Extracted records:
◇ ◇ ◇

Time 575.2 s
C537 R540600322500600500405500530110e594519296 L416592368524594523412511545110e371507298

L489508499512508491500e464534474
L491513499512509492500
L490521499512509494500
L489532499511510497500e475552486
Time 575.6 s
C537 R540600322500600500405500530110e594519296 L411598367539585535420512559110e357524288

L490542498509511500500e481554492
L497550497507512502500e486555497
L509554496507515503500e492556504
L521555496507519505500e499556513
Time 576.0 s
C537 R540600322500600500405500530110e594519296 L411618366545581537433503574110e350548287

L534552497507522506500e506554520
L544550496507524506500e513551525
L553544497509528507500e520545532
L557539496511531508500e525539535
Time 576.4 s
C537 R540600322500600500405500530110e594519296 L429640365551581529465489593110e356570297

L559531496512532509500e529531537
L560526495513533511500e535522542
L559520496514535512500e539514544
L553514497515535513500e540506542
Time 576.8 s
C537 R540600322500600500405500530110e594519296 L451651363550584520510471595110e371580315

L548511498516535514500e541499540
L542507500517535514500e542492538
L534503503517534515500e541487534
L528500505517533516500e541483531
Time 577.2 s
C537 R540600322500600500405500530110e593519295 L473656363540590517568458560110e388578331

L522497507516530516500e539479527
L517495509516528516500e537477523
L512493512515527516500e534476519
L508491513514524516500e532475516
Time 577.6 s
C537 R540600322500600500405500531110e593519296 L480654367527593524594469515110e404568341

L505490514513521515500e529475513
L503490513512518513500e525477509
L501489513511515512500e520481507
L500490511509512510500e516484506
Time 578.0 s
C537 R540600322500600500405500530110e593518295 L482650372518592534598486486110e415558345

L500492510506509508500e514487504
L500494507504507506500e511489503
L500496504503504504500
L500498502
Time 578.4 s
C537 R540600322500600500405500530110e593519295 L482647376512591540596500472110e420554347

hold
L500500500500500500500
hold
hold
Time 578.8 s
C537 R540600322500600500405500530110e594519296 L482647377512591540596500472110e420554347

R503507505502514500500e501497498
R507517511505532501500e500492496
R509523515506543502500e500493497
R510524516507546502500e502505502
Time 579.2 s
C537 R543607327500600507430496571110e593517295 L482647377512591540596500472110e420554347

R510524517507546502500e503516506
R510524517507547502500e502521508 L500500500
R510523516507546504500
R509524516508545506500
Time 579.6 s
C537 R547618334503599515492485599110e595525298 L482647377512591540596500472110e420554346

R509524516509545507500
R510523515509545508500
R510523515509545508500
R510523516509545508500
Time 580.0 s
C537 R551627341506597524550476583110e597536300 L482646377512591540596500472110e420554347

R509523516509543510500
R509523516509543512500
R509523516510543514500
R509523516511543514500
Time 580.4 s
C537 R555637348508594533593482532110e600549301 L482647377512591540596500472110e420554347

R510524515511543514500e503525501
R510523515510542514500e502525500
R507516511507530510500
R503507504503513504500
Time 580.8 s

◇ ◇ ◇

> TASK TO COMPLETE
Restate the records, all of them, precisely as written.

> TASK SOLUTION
Time 575.2 s
C537 R540600322500600500405500530110e594519296 L416592368524594523412511545110e371507298

L489508499512508491500e464534474
L491513499512509492500
L490521499512509494500
L489532499511510497500e475552486
Time 575.6 s
C537 R540600322500600500405500530110e594519296 L411598367539585535420512559110e357524288

L490542498509511500500e481554492
L497550497507512502500e486555497
L509554496507515503500e492556504
L521555496507519505500e499556513
Time 576.0 s
C537 R540600322500600500405500530110e594519296 L411618366545581537433503574110e350548287

L534552497507522506500e506554520
L544550496507524506500e513551525
L553544497509528507500e520545532
L557539496511531508500e525539535
Time 576.4 s
C537 R540600322500600500405500530110e594519296 L429640365551581529465489593110e356570297

L559531496512532509500e529531537
L560526495513533511500e535522542
L559520496514535512500e539514544
L553514497515535513500e540506542
Time 576.8 s
C537 R540600322500600500405500530110e594519296 L451651363550584520510471595110e371580315

L548511498516535514500e541499540
L542507500517535514500e542492538
L534503503517534515500e541487534
L528500505517533516500e541483531
Time 577.2 s
C537 R540600322500600500405500530110e593519295 L473656363540590517568458560110e388578331

L522497507516530516500e539479527
L517495509516528516500e537477523
L512493512515527516500e534476519
L508491513514524516500e532475516
Time 577.6 s
C537 R540600322500600500405500531110e593519296 L480654367527593524594469515110e404568341

L505490514513521515500e529475513
L503490513512518513500e525477509
L501489513511515512500e520481507
L500490511509512510500e516484506
Time 578.0 s
C537 R540600322500600500405500530110e593518295 L482650372518592534598486486110e415558345

L500492510506509508500e514487504
L500494507504507506500e511489503
L500496504503504504500
L500498502
Time 578.4 s
C537 R540600322500600500405500530110e593519295 L482647376512591540596500472110e420554347

hold
L500500500500500500500
hold
hold
Time 578.8 s
C537 R540600322500600500405500530110e594519296 L482647377512591540596500472110e420554347

R503507505502514500500e501497498
R507517511505532501500e500492496
R509523515506543502500e500493497
R510524516507546502500e502505502
Time 579.2 s
C537 R543607327500600507430496571110e593517295 L482647377512591540596500472110e420554347

R510524517507546502500e503516506
R510524517507547502500e502521508 L500500500
R510523516507546504500
R509524516508545506500
Time 579.6 s
C537 R547618334503599515492485599110e595525298 L482647377512591540596500472110e420554346

R509524516509545507500
R510523515509545508500
R510523515509545508500
R510523516509545508500
Time 580.0 s
C537 R551627341506597524550476583110e597536300 L482646377512591540596500472110e420554347

R509523516509543510500
R509523516509543512500
R509523516510543514500
R509523516511543514500
Time 580.4 s
C537 R555637348508594533593482532110e600549301 L482647377512591540596500472110e420554347

R510524515511543514500e503525501
R510523515510542514500e502525500
R507516511507530510500
R503507504503513504500
Time 580.8 s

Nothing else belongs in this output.